Sintió el cuerpo liviano y un viento suave que le desordenaba el cabello; volvió a sonreír y luego sus oídos percibieron un canto divino cuya naturaleza era desconocida. Jamás en su vida lo había escuchado. Miró hacia arriba y sólo observó un cielo oscuro cuyas nubes vagaban lentamente cual fantasmas gigantescos que marchaban en silencio. Le parecía todo inexplicable. En su mente comenzaron a pasar un sinnúmero de imágenes, como si una gran videocasete se estuviera regresando con las escenas en pantalla.


Con sorpresa vio que las escenas presentaba imágenes de su infancia, inquieto, travieso, sin querer ir a la escuela pero resuelto a trabajar en el campo, a pesar de su edad, para ayudar a su padre que se dedicaba a trabajar, sembrando flores y maíz. Después, alegre, contempló una escena especial: las prácticas iniciales de sus broncas y agresiones. Desarrollaba fuerzas y músculos. En una calle enyerbada de la zona agreste se revolcaba cuerpo a cuerpo con el Chino, cuando él (Lipe) tenía trece años de edad. Al final de cada pelea él resultaba el vencedor. Levantaba los brazos en señal de victoria. Era el momento de la inmortalidad, el inicio de una vida física plena, el espacio temporal en el que no había enfermedades y ni se acordaba de Dios; días de irreverencia, de rebeldía, de adolescencia salvaje.


Pudo ver también el momento más bello de su vida: conocer a la niña con quien unió su vida de inmediato. Tuvieron cuatro hijos, a quienes él no pudo darles nada: ni amor ni sustento alimentario. El mortal alcoholismo se posesionó en él a temprana edad. Durante toda su vida cayó en pendencias callejeras y de cantinas. No se puede decir que trabajaba y libaba, porque trabajaba poco y la mayor parte de su tiempo se la pasaba con supuestos amigos, con quienes terminaba tragando alcohol en los bajos tugurios del pueblo.


Cansado de seguir con su mirada sobre las imágenes de su vida, soltó la cara sobre el suelo para quedar dormido boca abajo. En poco tiempo y a poca distancia se escucharon fuertes tintineos de llaves y luego el ruido del grueso pestillo de las rejas de la fría y tufosa celda. Entraron dos celadores.


- Lipe, despierta, que ya te vas para afuera –le dijeron.


No respondió. Siguió inmóvil.

- Jefe, jefe, este desgraciado está muerto.

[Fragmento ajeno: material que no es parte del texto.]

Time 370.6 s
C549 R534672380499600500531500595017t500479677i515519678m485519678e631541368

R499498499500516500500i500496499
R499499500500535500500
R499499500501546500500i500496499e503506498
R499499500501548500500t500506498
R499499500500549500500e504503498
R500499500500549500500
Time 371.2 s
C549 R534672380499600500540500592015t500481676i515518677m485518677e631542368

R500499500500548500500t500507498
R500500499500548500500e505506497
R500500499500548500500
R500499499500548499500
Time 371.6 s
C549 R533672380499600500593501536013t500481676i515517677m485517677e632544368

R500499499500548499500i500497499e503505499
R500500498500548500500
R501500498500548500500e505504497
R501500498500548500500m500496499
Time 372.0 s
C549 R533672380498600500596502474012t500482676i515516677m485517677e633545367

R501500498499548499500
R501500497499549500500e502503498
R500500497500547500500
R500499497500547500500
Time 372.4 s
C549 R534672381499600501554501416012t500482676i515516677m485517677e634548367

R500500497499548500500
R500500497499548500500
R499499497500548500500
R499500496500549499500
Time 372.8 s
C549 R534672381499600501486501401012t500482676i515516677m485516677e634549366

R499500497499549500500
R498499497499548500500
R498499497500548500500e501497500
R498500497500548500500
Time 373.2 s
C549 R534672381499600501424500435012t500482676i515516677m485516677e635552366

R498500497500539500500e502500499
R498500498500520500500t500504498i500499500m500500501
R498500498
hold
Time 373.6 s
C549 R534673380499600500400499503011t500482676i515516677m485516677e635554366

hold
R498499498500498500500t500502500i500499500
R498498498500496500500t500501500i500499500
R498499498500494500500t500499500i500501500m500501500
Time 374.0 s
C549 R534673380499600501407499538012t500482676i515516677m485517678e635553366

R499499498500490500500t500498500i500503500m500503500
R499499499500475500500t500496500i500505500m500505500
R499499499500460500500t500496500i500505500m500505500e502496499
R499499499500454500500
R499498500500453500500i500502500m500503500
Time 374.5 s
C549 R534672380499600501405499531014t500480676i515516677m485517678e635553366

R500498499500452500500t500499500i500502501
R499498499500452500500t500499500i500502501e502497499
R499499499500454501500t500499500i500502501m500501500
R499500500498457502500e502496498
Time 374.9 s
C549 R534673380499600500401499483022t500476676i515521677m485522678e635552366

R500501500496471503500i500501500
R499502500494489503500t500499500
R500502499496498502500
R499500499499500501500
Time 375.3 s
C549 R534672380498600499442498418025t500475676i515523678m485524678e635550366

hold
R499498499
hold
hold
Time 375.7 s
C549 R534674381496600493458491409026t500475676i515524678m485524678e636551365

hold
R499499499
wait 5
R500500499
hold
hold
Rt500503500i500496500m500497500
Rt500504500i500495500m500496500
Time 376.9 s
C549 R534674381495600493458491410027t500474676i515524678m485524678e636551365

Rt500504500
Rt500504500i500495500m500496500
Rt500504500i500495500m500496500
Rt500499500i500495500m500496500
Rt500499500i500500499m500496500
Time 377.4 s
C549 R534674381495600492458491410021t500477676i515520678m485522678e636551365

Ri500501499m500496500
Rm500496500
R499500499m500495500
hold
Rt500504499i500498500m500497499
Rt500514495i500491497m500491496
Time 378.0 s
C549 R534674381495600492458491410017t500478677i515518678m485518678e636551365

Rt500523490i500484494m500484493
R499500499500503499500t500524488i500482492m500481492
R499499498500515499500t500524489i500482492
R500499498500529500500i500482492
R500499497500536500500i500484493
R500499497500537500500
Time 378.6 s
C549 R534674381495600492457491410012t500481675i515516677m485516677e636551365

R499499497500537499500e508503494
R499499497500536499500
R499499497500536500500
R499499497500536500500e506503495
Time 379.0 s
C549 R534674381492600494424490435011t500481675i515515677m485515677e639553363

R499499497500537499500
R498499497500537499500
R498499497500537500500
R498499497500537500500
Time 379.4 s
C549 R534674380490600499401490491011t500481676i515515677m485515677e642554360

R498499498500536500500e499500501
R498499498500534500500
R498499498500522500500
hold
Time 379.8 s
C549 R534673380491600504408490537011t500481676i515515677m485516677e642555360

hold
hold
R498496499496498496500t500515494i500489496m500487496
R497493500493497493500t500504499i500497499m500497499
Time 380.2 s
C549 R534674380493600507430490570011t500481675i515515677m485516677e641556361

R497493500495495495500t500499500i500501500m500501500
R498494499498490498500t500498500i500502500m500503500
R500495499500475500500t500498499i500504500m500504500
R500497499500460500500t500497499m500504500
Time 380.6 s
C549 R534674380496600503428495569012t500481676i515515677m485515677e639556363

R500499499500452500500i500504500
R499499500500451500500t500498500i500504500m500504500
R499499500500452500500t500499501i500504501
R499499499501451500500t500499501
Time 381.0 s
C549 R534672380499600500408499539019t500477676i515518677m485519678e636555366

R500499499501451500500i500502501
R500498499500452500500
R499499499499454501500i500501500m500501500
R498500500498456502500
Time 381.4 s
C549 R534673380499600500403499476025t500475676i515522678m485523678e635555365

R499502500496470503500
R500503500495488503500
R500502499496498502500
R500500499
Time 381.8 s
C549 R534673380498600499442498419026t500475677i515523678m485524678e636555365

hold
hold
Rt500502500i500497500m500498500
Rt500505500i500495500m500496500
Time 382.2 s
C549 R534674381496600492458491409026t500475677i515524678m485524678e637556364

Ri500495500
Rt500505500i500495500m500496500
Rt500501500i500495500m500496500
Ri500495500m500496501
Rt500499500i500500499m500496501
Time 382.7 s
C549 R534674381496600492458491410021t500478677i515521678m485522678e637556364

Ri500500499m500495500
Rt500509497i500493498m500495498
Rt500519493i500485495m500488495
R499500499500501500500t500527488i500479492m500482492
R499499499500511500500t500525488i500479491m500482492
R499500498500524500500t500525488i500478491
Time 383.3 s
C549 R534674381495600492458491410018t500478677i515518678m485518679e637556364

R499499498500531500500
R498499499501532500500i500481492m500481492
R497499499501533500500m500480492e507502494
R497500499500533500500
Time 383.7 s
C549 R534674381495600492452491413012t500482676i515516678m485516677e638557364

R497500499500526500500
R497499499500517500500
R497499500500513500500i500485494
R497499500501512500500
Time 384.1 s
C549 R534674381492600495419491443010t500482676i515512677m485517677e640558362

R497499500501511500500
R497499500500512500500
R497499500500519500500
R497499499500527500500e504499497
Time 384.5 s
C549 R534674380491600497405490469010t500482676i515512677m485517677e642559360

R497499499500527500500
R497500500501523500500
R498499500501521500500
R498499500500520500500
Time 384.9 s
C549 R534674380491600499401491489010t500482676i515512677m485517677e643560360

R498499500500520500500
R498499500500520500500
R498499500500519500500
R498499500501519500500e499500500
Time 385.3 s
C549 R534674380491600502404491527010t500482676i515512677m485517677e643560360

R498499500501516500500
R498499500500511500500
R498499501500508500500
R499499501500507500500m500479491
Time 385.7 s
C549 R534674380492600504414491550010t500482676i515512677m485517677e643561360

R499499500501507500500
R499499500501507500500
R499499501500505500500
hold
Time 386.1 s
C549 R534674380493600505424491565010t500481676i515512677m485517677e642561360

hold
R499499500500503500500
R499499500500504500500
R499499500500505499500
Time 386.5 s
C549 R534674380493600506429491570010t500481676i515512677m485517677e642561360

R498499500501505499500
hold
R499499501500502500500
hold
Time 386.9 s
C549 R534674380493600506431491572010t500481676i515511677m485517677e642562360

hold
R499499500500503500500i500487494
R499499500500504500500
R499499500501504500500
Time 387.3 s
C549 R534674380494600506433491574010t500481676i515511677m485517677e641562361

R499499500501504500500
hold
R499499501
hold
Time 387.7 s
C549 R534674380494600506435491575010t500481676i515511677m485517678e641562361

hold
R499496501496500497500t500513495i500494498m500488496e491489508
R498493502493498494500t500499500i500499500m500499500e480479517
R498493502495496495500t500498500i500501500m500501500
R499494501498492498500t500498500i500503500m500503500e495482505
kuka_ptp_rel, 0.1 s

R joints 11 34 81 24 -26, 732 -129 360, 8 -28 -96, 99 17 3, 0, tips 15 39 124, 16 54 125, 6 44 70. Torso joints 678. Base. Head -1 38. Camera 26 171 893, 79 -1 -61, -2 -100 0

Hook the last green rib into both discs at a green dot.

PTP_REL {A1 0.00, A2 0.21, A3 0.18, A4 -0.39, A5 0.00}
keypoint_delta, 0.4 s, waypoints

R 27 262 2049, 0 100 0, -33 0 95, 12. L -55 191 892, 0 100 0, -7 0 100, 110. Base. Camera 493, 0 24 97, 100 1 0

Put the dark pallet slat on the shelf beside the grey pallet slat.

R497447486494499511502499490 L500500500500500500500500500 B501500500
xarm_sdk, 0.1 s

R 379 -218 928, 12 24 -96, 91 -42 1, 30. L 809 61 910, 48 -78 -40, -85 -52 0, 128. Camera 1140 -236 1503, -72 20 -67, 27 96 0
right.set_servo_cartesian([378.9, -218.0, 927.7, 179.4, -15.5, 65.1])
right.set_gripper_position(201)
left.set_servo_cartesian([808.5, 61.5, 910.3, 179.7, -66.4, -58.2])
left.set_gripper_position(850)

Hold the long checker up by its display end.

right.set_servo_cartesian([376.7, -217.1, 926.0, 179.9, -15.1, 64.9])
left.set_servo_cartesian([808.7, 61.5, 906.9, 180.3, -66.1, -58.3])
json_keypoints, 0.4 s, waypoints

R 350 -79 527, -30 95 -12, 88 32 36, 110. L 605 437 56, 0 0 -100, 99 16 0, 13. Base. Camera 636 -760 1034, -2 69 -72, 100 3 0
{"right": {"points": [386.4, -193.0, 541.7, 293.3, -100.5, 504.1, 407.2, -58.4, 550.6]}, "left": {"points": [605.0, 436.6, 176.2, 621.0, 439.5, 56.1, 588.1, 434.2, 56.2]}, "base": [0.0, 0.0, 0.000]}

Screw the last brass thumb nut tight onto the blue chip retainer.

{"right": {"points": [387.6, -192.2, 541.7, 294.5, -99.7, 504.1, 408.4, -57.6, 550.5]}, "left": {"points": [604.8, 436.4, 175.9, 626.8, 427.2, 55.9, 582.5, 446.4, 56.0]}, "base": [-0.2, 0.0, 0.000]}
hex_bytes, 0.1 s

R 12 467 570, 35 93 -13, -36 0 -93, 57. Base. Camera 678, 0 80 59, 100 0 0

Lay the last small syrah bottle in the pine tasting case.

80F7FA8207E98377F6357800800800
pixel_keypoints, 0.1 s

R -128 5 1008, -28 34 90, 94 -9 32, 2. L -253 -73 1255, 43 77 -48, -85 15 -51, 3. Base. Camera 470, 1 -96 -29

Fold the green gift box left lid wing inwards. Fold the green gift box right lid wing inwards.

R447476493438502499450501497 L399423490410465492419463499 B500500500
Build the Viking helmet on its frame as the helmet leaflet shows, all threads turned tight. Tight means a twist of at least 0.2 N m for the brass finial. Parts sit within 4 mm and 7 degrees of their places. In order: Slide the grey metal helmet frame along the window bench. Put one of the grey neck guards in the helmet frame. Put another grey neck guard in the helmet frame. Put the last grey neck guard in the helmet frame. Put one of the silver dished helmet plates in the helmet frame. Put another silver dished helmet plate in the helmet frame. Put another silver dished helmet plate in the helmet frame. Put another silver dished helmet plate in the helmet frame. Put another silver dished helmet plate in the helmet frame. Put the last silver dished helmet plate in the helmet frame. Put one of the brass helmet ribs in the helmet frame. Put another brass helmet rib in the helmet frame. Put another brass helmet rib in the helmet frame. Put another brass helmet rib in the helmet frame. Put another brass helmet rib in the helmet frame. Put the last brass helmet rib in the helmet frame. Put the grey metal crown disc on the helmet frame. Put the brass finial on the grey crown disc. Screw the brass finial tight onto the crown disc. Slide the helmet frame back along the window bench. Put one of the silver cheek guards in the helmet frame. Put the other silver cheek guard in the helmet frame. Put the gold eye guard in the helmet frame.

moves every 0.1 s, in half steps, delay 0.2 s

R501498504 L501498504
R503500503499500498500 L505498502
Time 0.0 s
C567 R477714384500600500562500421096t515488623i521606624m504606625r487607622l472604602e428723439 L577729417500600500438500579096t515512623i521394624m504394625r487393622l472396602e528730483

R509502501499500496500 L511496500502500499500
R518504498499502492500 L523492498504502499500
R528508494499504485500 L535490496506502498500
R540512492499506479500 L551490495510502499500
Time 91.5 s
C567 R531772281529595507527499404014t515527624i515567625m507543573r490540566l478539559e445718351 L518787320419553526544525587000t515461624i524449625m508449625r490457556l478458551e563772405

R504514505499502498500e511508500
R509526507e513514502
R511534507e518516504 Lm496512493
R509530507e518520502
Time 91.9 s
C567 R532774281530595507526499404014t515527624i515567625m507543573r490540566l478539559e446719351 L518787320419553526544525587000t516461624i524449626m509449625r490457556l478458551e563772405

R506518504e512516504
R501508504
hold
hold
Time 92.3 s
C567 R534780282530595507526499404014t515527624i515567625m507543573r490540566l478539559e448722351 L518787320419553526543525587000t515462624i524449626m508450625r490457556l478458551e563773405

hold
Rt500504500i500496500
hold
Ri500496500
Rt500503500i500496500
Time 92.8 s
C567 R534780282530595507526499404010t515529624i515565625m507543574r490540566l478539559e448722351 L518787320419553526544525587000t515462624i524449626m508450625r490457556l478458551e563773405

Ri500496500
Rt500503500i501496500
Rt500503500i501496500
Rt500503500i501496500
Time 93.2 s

Horas después, del mismo día, varios familiares del difunto se presentaron en la mugrienta oficina del alcalde, donde había basura y pedazos de papeles oficiales, para solicitarle un esclarecimiento del deceso de Lipe. Pero el alcalde no estaba. Regresaron al siguiente día y ocurrió lo mismo.

- Y nunca lo van a encontrar, porque en este pueblo siempre pasa lo mismo –me susurró Kosen.